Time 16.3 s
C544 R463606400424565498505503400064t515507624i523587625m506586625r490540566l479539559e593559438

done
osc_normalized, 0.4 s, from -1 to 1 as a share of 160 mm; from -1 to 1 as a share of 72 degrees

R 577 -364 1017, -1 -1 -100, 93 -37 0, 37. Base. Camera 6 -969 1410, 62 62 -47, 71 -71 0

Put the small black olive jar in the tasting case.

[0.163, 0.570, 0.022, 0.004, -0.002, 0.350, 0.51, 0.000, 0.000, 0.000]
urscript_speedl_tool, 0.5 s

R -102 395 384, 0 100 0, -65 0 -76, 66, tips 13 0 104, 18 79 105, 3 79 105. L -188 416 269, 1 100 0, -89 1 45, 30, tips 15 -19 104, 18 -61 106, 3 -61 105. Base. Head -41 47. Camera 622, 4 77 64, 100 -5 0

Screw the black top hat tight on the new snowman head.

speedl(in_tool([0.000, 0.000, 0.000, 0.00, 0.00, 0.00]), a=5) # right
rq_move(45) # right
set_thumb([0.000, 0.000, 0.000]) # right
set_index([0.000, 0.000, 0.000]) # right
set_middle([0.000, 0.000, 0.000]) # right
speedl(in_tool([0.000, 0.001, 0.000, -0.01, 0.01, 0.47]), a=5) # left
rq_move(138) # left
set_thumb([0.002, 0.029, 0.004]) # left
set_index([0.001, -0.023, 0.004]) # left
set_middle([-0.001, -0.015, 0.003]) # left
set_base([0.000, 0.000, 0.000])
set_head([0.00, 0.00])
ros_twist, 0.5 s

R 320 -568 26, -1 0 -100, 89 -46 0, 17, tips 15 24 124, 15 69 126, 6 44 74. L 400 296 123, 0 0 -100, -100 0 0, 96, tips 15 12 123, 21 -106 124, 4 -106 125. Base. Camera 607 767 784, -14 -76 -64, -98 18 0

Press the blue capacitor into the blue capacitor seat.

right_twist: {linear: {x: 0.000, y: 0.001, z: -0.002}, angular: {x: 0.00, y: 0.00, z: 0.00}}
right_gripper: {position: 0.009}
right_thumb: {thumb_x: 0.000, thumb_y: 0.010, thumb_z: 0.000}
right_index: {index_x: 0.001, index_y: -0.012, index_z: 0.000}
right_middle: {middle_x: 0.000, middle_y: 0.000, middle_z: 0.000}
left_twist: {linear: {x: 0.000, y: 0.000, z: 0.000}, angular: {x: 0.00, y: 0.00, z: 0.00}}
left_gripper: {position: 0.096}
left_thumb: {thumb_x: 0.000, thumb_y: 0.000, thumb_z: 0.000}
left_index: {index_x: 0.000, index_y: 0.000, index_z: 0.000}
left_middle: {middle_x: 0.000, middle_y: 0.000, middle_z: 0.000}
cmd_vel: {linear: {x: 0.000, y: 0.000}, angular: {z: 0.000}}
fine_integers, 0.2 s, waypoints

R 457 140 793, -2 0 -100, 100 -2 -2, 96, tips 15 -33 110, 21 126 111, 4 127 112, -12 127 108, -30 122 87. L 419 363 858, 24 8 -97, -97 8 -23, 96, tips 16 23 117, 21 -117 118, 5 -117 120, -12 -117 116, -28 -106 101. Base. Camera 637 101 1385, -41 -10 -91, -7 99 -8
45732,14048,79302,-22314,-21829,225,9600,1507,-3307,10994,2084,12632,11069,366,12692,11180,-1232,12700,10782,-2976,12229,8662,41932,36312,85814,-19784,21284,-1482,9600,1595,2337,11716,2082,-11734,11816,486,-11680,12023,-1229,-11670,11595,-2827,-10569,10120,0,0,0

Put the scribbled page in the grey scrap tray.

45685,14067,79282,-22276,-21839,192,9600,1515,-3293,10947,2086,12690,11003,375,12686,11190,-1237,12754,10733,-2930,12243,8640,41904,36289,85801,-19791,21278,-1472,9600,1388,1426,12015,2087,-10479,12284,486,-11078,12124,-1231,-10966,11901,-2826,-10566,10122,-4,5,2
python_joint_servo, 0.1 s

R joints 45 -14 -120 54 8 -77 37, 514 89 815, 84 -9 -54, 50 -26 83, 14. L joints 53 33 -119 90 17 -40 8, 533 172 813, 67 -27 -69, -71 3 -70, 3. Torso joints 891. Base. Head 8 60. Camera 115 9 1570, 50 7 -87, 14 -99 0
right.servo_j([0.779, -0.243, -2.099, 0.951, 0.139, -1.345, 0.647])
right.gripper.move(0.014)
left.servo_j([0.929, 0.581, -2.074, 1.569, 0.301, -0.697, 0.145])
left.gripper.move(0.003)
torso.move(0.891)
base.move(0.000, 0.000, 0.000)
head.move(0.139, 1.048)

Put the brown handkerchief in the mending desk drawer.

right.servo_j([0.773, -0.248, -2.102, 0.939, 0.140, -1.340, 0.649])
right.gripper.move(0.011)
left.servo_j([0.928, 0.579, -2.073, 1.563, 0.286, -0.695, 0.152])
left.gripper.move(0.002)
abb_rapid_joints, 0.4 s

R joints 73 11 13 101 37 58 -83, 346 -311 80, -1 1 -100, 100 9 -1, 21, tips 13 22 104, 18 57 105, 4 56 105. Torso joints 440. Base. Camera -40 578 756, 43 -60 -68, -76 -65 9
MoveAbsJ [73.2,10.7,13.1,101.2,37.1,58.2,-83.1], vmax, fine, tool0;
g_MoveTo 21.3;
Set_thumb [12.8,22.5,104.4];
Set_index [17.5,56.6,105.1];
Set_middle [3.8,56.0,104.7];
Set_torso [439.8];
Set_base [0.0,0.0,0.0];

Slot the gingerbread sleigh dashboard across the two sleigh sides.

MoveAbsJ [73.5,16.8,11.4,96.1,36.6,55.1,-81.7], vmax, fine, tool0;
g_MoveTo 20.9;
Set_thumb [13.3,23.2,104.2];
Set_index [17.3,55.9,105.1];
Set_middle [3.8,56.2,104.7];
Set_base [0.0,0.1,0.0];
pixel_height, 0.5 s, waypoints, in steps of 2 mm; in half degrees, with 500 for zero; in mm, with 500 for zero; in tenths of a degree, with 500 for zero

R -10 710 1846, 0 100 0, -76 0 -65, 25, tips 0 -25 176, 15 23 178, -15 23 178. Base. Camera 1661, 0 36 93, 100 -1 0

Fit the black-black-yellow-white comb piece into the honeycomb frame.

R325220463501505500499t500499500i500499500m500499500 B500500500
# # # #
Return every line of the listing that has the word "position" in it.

right_gripper: {position: 0.009}
left_gripper: {position: 0.096}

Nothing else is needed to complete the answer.